According to RSA, banks in particular are currently tightening up on authentication, with other traditionally less security-minded sectors likely to follow suit further down the line.

"We're also seeing more demand for password management and authentication inside the firewall from companies wanting to enhance security, reduce helpdesk costs, increase end user satisfaction and prove compliance," added the spokeswoman.

This latest survey follows similarly worrying findings in separate research last year which revealed 70 per cent of employees would offer up their password in return for a chocolate bar.

Comments

There are 7 comments. Join the discussion

  1. 1. Cruz

    last place i worked we set passwords to be changed every 30 days! You just get people using the same password but incrementing a number at the end i.e. jenny10.

    I think bio-metrics are the way forward mainly because people do not forget there fingers to work!

    My current company uses bio-metrics for staff to clock in and out instead of using the old clock cards.

  2. 2. anonymous

    I am trying to push pass phrases where I work. "I have 2 puppies @ home", for example, is a lot easier for a user to remember. Some folks don't like typing that much but it gets easier after the 4th or 5th time you log in.

  3. 3. David King

    Why not use the first letter/number/symbol for the phrase so that users are more likely to adopt the criteria.

    Using your example this would be "ih2p@h".

    Users could use any phrase which is meaningful to them and would be difficult to guess but easy to remember, eg. I was diagnosed with diabetes in 1998....."iwdwdi98".

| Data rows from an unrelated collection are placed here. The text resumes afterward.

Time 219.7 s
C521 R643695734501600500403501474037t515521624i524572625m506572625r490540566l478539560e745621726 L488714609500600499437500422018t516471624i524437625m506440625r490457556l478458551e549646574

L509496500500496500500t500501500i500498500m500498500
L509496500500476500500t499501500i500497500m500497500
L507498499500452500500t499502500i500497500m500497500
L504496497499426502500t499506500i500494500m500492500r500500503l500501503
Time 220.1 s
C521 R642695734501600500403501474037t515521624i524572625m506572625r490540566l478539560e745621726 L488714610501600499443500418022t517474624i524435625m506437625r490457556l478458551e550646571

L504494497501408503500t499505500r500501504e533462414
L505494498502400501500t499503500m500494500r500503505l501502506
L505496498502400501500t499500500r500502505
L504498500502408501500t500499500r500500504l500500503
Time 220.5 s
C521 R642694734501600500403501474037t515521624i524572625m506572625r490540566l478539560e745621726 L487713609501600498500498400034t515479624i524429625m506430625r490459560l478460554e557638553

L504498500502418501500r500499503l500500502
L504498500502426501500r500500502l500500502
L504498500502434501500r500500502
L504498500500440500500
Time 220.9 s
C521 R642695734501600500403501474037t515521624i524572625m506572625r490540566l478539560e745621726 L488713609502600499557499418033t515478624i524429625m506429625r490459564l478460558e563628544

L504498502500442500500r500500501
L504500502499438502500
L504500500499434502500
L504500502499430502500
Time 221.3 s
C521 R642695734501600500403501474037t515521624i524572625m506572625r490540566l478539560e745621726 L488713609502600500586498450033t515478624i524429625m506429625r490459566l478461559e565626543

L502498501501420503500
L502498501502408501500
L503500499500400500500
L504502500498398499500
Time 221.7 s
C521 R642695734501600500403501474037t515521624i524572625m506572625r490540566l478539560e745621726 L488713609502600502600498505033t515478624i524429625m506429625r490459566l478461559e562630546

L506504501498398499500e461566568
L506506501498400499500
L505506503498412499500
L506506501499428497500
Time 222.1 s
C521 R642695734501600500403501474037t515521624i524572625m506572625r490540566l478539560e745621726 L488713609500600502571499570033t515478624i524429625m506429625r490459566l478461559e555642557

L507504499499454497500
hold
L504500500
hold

  4. 4. Ajaz Poswall @ Diagonal Security

    Best tip I can offer is using registeration number plates of previous cars...

  5. 5. Todd Knarr

    There's one problem with biometrics. Well, actually two. First is the issue of writing them down. Yes, writing down biometrics. Take your fingerprints. Every time you touch something, you leave a copy of your fingerprints on it. Those can easily be lifted, police do it all the time during investigations. And the most common fingerprint readers have been fooled 75+% of the time using materials available at the average supermarket. How is this situation any different from writing my password on a PostIt note and sticking it, not just on my monitor, but on every wall of every building in town? Second, how do you change biometrics if compromised? Suppose someone lifts my fingerprint from a glass at the restaurant I ate dinner at, makes a copy they can glue over their own fingerprint and starts impersonating me. How do I change my fingerprint now that it's no longer proof that I'm me?

  6. 6. Chris Johnson

    Postcodes, car registration numbers, and telephone numbers all provide rich sources for passwords, because you can remember, or even write down, clues to them which are meaningful only to you. I have a note of a password which reads "London CWS + Crescent car". I proffer this freely, since I think it unlikely that anyone will guess it, particularly since the references are around 50 years old!

  7. 7. CPK Smithies

    Clicking on familiar photos

    Someone (I'd love to find out who) once proposed a system whereby users submitted 5 small photos of people or things that were familiar to them, but would not be familiar to other users of the system.

    To log in, the user would first identify themselves. The login program would respond with a mosaic of small images, containing 3 of the images selected by the user, positioned randomly within the mosaic. To gain access, the user would simply click on the 3 familiar images.

    I'd love to see this idea put into practice.